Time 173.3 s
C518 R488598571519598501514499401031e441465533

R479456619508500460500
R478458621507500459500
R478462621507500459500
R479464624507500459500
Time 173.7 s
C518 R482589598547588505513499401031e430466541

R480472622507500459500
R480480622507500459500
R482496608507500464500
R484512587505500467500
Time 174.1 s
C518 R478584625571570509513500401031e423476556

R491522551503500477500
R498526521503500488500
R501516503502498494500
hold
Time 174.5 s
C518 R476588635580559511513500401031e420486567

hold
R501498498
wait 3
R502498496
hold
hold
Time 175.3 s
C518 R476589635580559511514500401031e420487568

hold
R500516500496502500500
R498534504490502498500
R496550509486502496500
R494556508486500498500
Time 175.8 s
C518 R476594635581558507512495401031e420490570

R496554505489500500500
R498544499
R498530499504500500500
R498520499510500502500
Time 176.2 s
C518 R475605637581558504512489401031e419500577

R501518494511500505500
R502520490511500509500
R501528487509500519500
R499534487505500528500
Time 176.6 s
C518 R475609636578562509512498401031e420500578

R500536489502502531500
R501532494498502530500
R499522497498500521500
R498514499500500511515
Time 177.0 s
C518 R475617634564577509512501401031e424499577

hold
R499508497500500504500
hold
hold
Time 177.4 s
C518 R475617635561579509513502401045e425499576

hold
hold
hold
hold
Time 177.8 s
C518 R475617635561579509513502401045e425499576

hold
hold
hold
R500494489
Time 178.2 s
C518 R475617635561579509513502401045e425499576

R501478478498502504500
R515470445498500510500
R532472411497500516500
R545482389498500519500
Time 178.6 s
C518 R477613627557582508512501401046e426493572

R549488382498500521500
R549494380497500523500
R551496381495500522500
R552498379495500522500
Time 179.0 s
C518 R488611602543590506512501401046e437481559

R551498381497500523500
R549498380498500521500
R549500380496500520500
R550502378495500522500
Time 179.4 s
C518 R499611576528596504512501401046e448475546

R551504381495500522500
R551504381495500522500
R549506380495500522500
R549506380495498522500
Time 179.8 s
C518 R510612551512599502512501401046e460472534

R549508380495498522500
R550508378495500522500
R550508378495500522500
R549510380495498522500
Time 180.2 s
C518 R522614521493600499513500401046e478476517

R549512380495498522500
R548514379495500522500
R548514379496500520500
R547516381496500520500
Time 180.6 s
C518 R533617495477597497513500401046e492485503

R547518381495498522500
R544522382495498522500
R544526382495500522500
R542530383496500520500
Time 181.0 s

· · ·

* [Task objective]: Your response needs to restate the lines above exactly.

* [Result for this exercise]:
Time 173.3 s
C518 R488598571519598501514499401031e441465533

R479456619508500460500
R478458621507500459500
R478462621507500459500
R479464624507500459500
Time 173.7 s
C518 R482589598547588505513499401031e430466541

R480472622507500459500
R480480622507500459500
R482496608507500464500
R484512587505500467500
Time 174.1 s
C518 R478584625571570509513500401031e423476556

R491522551503500477500
R498526521503500488500
R501516503502498494500
hold
Time 174.5 s
C518 R476588635580559511513500401031e420486567

hold
R501498498
wait 3
R502498496
hold
hold
Time 175.3 s
C518 R476589635580559511514500401031e420487568

hold
R500516500496502500500
R498534504490502498500
R496550509486502496500
R494556508486500498500
Time 175.8 s
C518 R476594635581558507512495401031e420490570

R496554505489500500500
R498544499
R498530499504500500500
R498520499510500502500
Time 176.2 s
C518 R475605637581558504512489401031e419500577

R501518494511500505500
R502520490511500509500
R501528487509500519500
R499534487505500528500
Time 176.6 s
C518 R475609636578562509512498401031e420500578

R500536489502502531500
R501532494498502530500
R499522497498500521500
R498514499500500511515
Time 177.0 s
C518 R475617634564577509512501401031e424499577

hold
R499508497500500504500
hold
hold
Time 177.4 s
C518 R475617635561579509513502401045e425499576

hold
hold
hold
hold
Time 177.8 s
C518 R475617635561579509513502401045e425499576

hold
hold
hold
R500494489
Time 178.2 s
C518 R475617635561579509513502401045e425499576

R501478478498502504500
R515470445498500510500
R532472411497500516500
R545482389498500519500
Time 178.6 s
C518 R477613627557582508512501401046e426493572

R549488382498500521500
R549494380497500523500
R551496381495500522500
R552498379495500522500
Time 179.0 s
C518 R488611602543590506512501401046e437481559

R551498381497500523500
R549498380498500521500
R549500380496500520500
R550502378495500522500
Time 179.4 s
C518 R499611576528596504512501401046e448475546

R551504381495500522500
R551504381495500522500
R549506380495500522500
R549506380495498522500
Time 179.8 s
C518 R510612551512599502512501401046e460472534

R549508380495498522500
R550508378495500522500
R550508378495500522500
R549510380495498522500
Time 180.2 s
C518 R522614521493600499513500401046e478476517

R549512380495498522500
R548514379495500522500
R548514379496500520500
R547516381496500520500
Time 180.6 s
C518 R533617495477597497513500401046e492485503

R547518381495498522500
R544522382495498522500
R544526382495500522500
R542530383496500520500
Time 181.0 s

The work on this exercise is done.